Michael’s weakness for all things porcine made breakfast an easy place to begin. Bacon started appearing regularly in the shopping cart and frying pan. His three eggs crackled in the residual fat and I used a heavy hand in the butter crock for his toast.
Healthy packed lunch? Not anymore. I bought the fattiest cuts of lunchmeat and painted a thick coat of mayo on both pieces of his sandwich bread. Potato chips, two candy bars instead of one, and a soda topped it off. The paper sack always returned home empty.
For dinner I made frequent use of the Fry-o-Lator – a wedding gift I thought I’d never have a use for. When veggies were present I en
sured they swam in cream sauce or drowned under bleu cheese dressing.
I might as well have injected a pound of lard under his skin. Michael hefted on twenty pounds within a month and thirty more over the next two.
He tried to eat less, but the habit of indulgence was tightly seated. If I cut back the lunch snacks, he craved “a little something” and lumbered to the vending machine or mini-mart to purchase the lacking items with change I dropped into his lunch sack. When he’d ask for less mayo on his sandwiches I’d comply, but was sure to place butter and irresistible fresh rolls on the table at dinner.
By late April, he’d lost ten pounds, but gained seventy overall. Even resting, his breathing rasped in and out as if his whole system struggled to deliver oxygen to his bulk. The railing along the staircase started to pull loose as he used it more and more to pull himself up the stairs. Our already infrequent lovemaking came to a stop - he didn’t have the energy for it. I didn’t mind. The sight of the overhanging belly and dimpling on his rear were more than enough to put me out of whatever mood I fancied myself to be in.

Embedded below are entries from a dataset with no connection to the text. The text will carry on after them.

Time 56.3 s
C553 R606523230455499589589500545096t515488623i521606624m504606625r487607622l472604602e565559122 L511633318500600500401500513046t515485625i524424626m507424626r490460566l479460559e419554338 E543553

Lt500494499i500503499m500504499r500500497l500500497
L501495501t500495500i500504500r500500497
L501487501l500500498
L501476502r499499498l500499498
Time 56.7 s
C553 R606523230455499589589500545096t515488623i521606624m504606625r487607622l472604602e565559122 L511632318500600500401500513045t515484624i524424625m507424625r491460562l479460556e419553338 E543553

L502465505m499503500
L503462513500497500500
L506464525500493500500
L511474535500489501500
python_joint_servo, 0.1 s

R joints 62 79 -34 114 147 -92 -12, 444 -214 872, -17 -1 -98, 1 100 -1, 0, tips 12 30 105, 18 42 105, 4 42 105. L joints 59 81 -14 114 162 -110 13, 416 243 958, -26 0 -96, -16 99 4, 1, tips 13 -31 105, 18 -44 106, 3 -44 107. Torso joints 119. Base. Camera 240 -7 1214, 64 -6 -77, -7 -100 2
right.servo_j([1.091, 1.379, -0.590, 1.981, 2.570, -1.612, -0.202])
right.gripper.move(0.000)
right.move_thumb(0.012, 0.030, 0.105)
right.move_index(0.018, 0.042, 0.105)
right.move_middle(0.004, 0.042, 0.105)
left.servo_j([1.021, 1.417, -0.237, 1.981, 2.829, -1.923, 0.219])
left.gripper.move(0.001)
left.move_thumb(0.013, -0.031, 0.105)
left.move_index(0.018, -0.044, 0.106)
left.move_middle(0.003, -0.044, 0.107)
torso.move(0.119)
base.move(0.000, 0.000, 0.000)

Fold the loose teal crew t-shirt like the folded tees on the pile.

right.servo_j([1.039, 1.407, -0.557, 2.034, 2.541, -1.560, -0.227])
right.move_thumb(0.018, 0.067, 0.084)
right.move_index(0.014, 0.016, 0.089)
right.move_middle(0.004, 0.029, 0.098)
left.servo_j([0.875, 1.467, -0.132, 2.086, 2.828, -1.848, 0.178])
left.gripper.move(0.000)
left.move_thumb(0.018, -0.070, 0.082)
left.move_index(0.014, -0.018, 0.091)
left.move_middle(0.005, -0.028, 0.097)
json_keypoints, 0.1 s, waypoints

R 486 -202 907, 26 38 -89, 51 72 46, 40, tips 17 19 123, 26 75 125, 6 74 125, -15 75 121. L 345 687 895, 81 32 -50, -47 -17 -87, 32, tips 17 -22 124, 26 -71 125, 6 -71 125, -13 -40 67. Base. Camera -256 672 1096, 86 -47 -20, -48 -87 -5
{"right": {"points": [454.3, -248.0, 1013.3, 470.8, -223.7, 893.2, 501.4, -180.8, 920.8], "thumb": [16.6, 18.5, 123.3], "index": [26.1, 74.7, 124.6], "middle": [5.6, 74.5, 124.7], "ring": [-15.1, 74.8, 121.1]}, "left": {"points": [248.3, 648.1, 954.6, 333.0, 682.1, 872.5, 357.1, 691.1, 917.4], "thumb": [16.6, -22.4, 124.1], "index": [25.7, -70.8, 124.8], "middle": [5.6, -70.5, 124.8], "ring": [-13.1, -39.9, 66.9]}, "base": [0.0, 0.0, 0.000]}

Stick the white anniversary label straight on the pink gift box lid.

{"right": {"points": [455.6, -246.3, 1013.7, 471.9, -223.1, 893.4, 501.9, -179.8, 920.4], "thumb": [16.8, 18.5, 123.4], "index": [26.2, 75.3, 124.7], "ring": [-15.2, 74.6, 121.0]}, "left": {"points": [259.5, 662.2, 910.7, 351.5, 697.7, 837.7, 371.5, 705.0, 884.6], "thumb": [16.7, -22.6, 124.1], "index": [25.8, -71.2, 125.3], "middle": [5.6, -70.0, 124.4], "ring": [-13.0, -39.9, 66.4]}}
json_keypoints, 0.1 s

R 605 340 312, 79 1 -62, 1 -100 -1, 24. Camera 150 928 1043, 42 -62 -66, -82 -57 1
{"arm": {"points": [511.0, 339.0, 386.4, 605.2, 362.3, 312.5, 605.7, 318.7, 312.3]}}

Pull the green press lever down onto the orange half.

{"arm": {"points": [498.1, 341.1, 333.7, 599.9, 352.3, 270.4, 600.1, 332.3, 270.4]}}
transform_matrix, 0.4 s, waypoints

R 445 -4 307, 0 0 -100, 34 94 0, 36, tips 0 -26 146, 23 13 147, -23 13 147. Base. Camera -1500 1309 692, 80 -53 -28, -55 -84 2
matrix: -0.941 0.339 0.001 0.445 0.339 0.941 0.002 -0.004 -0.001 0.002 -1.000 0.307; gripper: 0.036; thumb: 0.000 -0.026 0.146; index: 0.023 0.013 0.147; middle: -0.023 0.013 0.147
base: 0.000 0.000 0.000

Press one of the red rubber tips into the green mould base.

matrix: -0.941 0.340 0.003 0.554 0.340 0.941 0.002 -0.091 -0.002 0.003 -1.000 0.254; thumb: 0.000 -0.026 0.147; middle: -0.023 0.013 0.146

May brought another ten pounds and a Northwest heat wave - a sudden jump from a chilly sixty degrees up to eighty-five. Michael’s body, unaccustomed to the insulating weight gain, sprawled and flushed like a beached walrus. I saw him check his pulse a couple times and began to hope. Could the weather be the final ingredient to complete the deadly mix of a fat-laden diet and poor genetics?
I couldn’t resist expediting the blend.
“It’s nice out, we should go for a walk,” I said.
“It’s too hot,” Michael mumbled from his shaded lawn chair.
I looked to the thermometer. The red climbed to eighty-two. “It’s only seventy. C’mon, you keep saying you need to get some exercise. Let’s go.”
“Not today.”
“You need to start somewhere,” I said with a cheerleader's dose of enthusiasm.
His jowls quivered as he mumbled something else, but he hoisted himself out of the creaking chair. “Fine, I’ll walk.”
I marched him up every slope in our hilly neighborhood. Up and down for forty minutes in the heat of the day. I ignored his wheezing, ragged breath and chided him when he wanted to slow down. Finally he leaned over, hands on knees, to catch his breath.